Not according to every definition of ‘soul’- and in reading this thread, there seem to be a lot of different definitions flying around. There hasn’t been a clear definition established here to work with and I think it's causing some confusion. Webster’s dictionary alone lists 15 variations.


I believe in the soul. Because that which is not part of matter must be part of something else. e.g. mind, emotions and senses
:D If she doesn't believe in non-matter it's her choice (even though it's very clearly there).

It actually makes sense to me- how the ‘non-matter’ is ‘very clearly there’. If ‘non-matter’ is referring to that which we sense as subjective experience (“mind, emotions, and sense”), then isn’t it kind of simplistic to dismiss ‘subjective experience’- as possibly not existing- just because there’s no objective criteria by which to qualify the information? I don’t need to ‘see’ pain, sadness, joy, surprise, anger, etc to acknowledge when I’m experiencing them.


This says the point I’m trying to make better than I could paraphrase it. It’s from “The Politics of Experience” by R. D. Laing. He was a psychiatrist who actively spoke out against the tendency in psychiatry to objectify the human mind (i.e. to consider ‘thoughts’ nothing more than the product of some synapses firing).

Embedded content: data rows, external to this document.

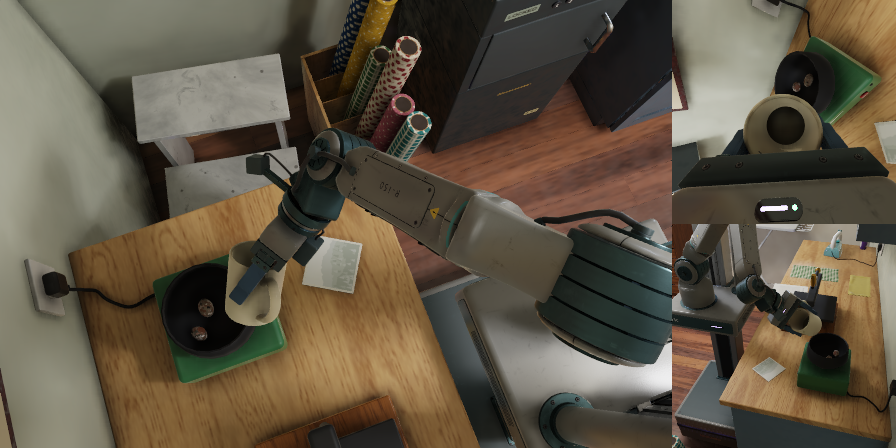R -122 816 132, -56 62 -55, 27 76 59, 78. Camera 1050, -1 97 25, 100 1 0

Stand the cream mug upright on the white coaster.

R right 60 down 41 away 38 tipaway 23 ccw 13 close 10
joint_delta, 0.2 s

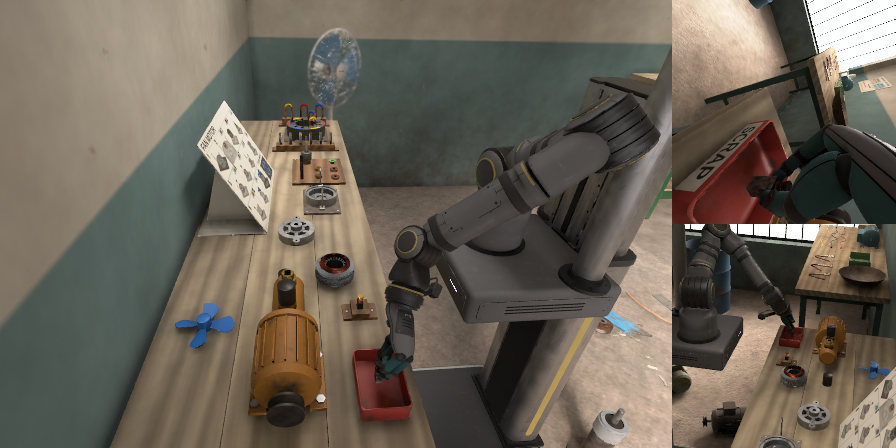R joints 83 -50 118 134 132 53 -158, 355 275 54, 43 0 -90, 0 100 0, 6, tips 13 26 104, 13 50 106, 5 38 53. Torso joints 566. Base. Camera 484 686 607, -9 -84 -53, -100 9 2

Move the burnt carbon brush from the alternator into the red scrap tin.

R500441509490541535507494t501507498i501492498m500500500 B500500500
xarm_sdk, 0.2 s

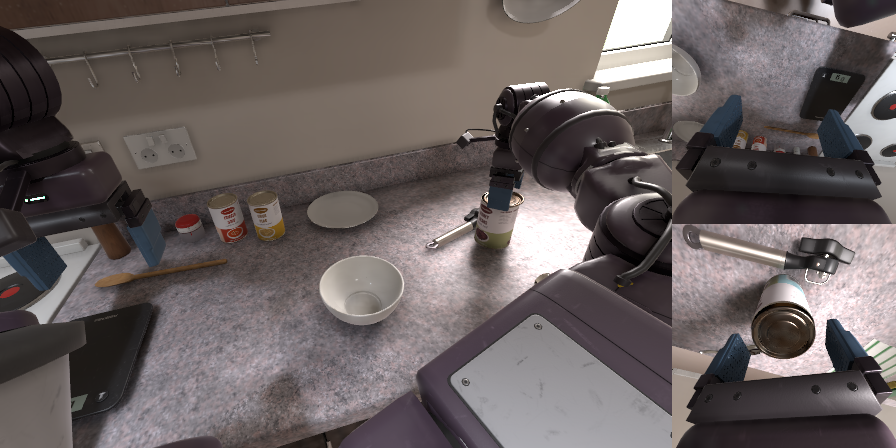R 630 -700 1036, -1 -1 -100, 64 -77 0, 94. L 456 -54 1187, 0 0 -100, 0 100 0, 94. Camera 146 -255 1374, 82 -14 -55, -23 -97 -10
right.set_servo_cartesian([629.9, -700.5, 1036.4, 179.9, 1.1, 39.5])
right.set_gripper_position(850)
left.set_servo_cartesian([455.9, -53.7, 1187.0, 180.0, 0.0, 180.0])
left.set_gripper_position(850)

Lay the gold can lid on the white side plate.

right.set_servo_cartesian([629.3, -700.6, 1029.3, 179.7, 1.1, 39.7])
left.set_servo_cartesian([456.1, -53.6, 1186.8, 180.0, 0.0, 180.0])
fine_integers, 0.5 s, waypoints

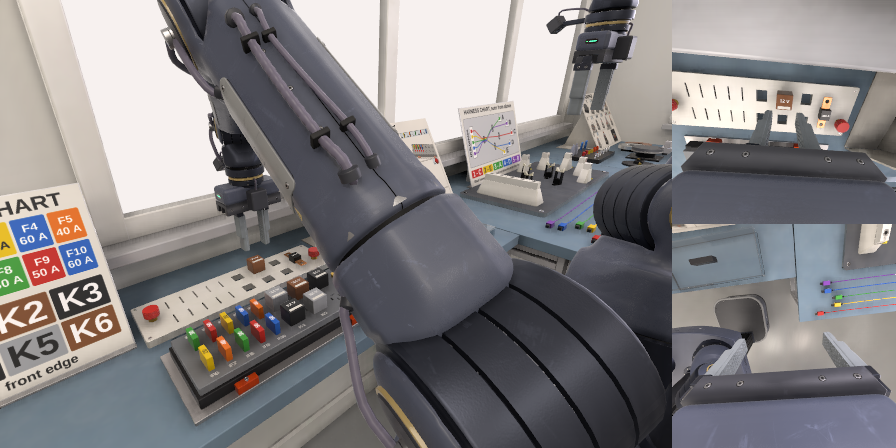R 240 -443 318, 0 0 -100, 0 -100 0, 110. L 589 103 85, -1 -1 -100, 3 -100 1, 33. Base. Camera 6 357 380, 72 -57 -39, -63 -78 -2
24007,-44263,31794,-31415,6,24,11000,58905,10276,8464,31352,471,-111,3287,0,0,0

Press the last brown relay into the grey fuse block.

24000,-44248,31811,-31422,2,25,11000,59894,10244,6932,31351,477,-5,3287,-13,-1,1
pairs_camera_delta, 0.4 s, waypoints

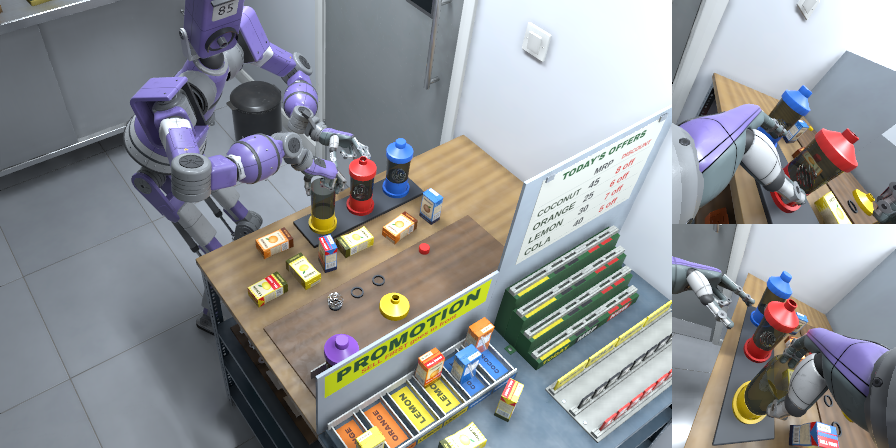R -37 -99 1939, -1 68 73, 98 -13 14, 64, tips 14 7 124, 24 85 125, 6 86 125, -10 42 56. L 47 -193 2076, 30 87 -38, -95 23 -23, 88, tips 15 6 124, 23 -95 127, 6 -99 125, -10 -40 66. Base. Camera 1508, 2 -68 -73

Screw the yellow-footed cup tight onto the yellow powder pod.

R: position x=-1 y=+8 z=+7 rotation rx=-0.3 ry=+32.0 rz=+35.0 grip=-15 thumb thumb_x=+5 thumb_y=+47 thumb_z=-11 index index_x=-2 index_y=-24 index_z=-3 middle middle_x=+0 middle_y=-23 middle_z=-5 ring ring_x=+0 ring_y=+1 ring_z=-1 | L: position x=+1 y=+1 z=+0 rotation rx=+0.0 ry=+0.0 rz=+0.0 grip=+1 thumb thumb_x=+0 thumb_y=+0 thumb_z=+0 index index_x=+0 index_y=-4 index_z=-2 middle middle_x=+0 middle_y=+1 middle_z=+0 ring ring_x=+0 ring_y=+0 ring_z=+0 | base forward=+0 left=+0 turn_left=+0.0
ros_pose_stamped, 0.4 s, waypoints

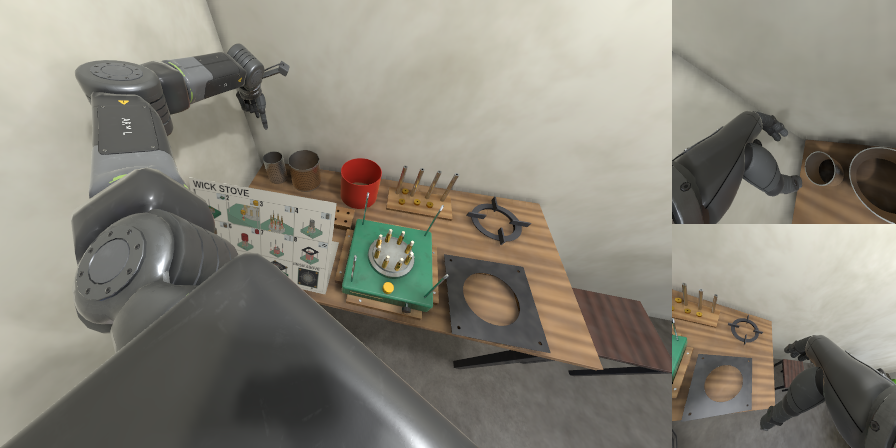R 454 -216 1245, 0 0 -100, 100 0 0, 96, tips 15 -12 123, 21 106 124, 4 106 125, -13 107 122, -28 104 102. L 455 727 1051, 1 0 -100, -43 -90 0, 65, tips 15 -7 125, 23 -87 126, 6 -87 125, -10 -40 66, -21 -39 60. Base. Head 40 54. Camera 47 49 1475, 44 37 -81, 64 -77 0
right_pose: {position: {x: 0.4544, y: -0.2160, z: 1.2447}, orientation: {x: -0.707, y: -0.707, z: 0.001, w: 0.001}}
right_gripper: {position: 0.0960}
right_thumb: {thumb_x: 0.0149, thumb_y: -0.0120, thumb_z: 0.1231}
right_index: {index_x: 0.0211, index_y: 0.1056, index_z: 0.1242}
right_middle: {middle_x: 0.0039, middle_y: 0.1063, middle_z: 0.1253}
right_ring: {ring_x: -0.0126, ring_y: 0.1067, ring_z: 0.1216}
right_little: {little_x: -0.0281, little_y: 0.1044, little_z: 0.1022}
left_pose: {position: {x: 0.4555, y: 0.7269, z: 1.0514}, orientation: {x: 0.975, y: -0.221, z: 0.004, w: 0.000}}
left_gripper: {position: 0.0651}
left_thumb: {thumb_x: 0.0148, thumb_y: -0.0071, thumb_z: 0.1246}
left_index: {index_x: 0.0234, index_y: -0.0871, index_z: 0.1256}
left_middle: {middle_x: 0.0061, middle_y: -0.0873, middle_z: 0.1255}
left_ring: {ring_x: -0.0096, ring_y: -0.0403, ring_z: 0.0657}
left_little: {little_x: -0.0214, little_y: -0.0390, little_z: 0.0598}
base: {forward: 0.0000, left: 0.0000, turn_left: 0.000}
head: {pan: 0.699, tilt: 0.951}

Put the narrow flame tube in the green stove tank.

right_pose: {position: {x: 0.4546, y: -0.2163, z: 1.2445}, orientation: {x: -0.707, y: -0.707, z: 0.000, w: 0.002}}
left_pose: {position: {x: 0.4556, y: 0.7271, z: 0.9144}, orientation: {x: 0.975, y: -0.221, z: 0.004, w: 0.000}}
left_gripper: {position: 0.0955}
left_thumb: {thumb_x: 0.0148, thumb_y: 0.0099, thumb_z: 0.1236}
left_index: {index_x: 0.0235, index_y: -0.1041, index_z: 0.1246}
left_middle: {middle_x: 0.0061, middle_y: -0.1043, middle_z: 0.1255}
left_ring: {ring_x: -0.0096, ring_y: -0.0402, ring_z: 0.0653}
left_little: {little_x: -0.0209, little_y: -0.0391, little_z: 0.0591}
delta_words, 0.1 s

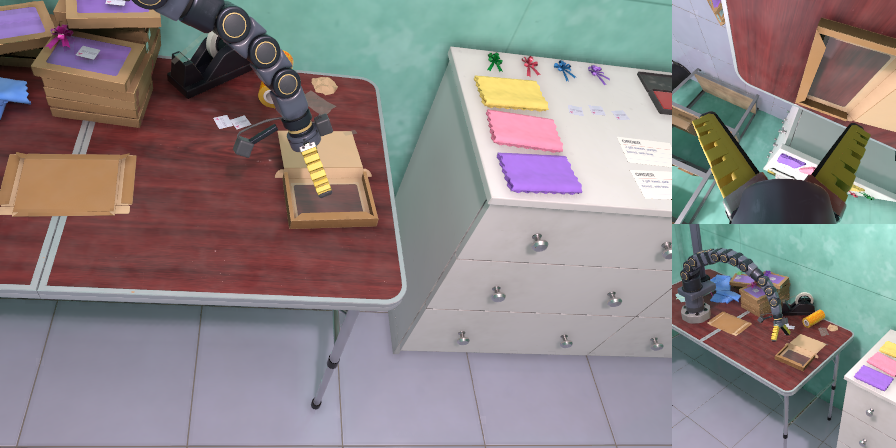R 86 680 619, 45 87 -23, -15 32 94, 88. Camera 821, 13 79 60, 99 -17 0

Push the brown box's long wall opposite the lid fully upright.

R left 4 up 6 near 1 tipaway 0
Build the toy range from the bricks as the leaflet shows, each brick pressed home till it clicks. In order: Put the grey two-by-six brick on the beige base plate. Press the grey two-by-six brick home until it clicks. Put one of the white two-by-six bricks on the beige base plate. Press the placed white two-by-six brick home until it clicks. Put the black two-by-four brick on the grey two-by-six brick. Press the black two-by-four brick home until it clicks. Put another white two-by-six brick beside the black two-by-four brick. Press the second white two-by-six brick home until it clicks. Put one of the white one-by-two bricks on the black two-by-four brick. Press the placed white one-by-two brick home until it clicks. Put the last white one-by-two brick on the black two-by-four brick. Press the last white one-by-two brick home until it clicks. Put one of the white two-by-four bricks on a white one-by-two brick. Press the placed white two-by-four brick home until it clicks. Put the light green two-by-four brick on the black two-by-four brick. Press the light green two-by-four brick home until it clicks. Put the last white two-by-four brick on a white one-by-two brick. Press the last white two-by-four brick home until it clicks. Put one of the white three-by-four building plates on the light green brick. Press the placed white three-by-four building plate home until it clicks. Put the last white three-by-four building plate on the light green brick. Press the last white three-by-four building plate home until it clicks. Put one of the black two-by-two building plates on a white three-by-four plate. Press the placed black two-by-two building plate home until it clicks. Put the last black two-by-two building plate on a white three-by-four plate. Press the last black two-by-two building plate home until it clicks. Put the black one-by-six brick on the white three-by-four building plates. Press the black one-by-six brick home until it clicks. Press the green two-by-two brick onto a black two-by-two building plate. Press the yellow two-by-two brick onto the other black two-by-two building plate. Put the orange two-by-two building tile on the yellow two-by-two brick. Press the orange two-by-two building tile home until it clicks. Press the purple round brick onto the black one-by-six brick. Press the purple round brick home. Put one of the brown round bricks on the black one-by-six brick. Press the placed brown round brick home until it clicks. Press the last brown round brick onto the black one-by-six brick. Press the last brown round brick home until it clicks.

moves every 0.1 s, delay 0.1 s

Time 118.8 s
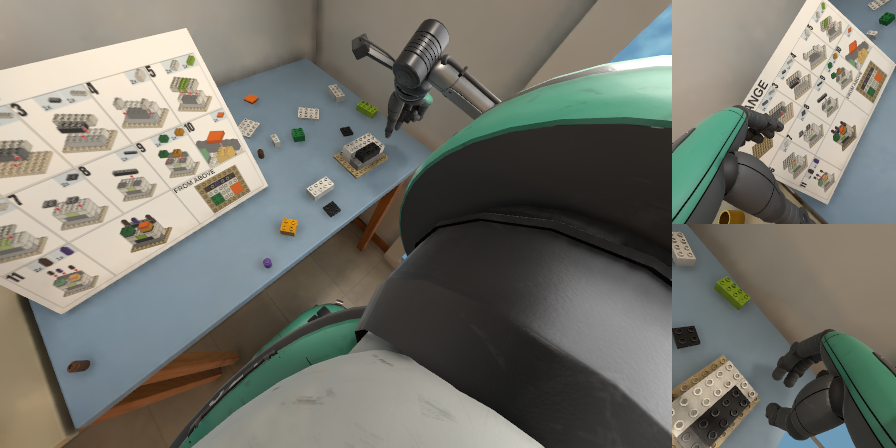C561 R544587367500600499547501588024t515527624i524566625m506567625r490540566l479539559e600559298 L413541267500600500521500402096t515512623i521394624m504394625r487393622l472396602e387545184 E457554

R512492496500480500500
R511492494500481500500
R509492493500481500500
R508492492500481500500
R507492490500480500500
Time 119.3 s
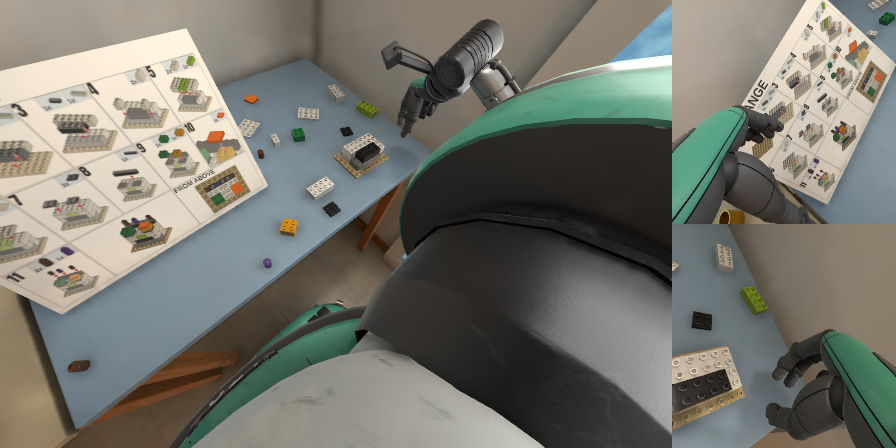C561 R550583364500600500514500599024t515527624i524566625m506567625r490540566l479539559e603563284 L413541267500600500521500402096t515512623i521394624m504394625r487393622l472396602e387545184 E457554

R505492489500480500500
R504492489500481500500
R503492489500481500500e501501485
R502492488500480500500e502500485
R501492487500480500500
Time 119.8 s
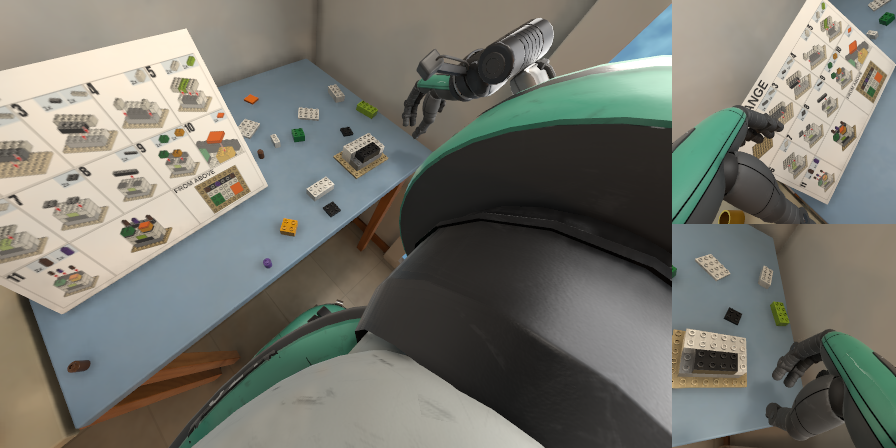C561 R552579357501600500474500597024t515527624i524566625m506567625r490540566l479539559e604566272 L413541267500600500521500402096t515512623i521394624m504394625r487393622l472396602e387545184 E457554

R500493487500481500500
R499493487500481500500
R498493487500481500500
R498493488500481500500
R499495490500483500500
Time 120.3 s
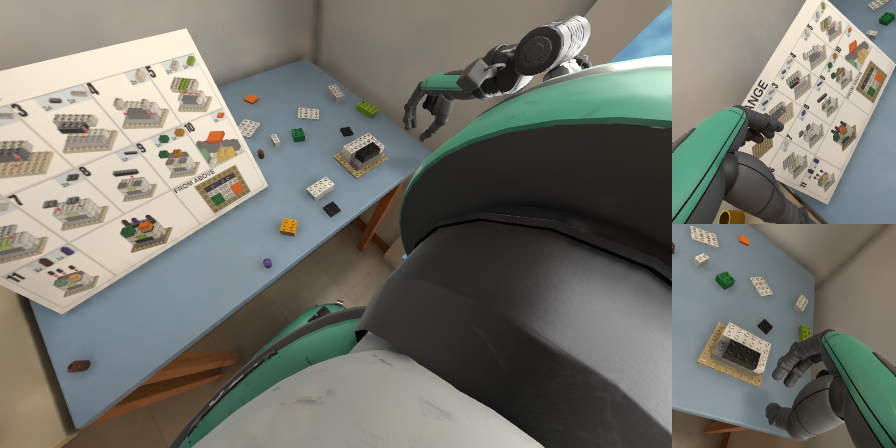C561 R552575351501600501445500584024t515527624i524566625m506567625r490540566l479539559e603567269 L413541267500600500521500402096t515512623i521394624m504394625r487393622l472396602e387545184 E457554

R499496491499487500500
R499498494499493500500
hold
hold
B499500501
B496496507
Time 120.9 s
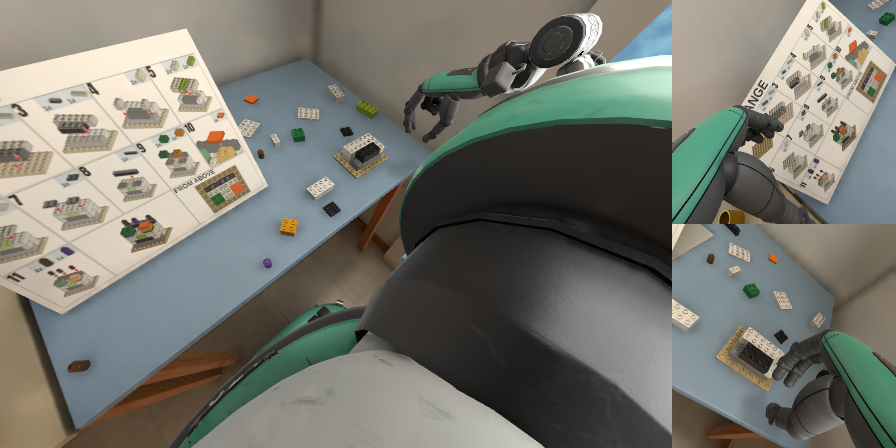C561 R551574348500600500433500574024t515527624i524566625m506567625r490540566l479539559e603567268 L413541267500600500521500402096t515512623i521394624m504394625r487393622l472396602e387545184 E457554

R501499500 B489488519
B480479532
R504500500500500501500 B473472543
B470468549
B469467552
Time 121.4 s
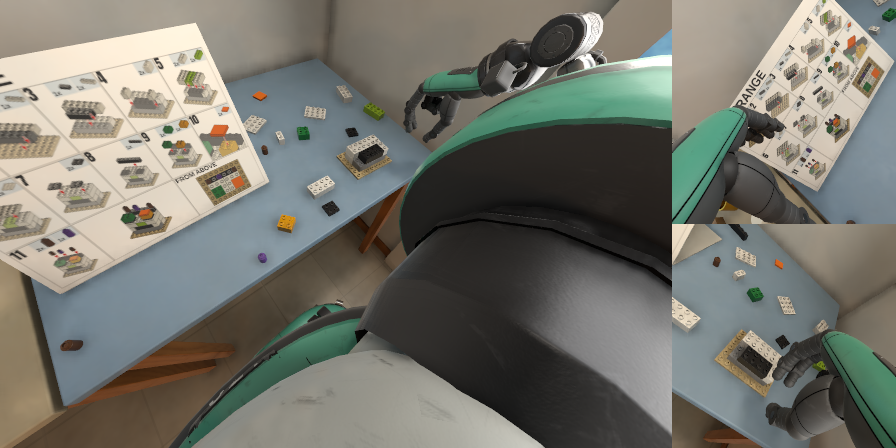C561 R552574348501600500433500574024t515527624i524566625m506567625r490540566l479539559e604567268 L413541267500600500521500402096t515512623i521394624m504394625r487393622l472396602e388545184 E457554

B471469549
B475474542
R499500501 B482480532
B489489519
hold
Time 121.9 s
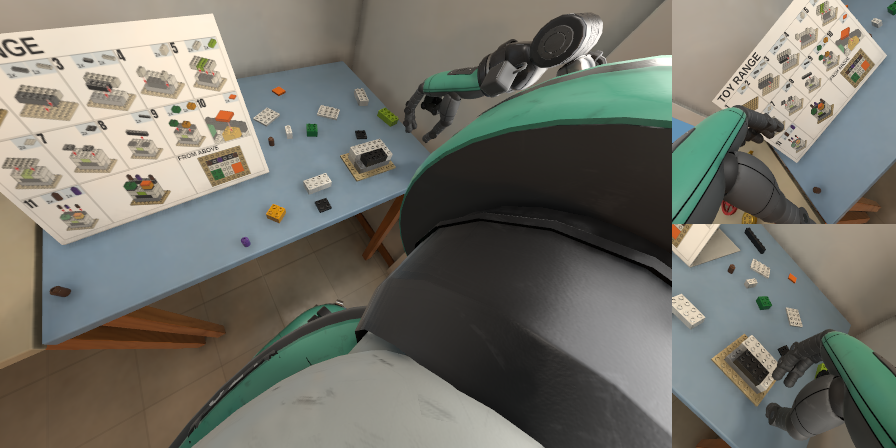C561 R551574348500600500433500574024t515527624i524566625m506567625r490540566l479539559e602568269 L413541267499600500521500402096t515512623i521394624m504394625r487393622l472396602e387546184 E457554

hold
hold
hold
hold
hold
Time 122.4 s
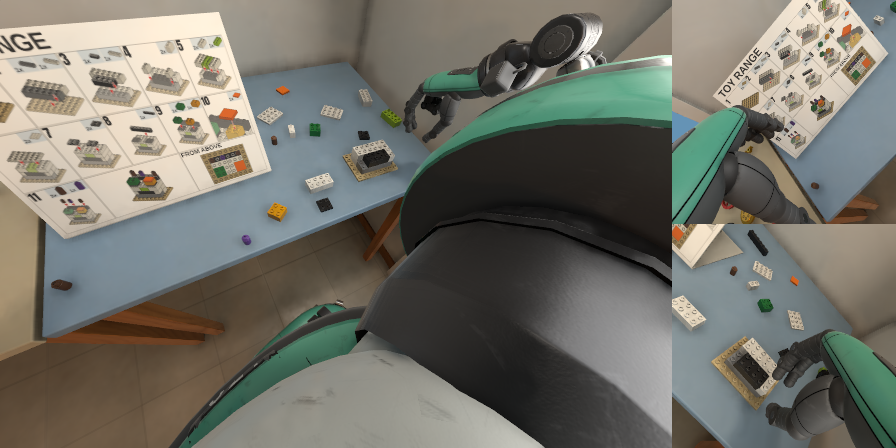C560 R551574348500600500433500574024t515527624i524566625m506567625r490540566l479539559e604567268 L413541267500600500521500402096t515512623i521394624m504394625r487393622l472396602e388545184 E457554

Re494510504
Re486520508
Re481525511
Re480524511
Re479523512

“Natural science knows nothing of the relation between behavior and experience. The nature of this relation is mysterious- in Marcel’s sense. That is to say, it is not an objective problem. There is no traditional logic to express it. There is no developed method of understanding its nature. But this relation is the copula of our science- if science means a form or knowledge adequate to its subject. The relationship between experience and behavior is the stone that the builders will reject at their peril. Without it the whole structure of our theory and practice must collapse.”

Laing also said this about 'soul':
“Many people used to believe that the ‘seat’ of the soul was somewhere in the brain. Since brains began to be opened up frequently, no one has seen ‘the soul.’ As a result of this and like revelations, many people do not now believe in the soul…..But as Kierkegaard remarked that one will never find consciousness by looking down the microscope at brain cells or anything else, so one will never find persons by studying persons as though they were only objects.”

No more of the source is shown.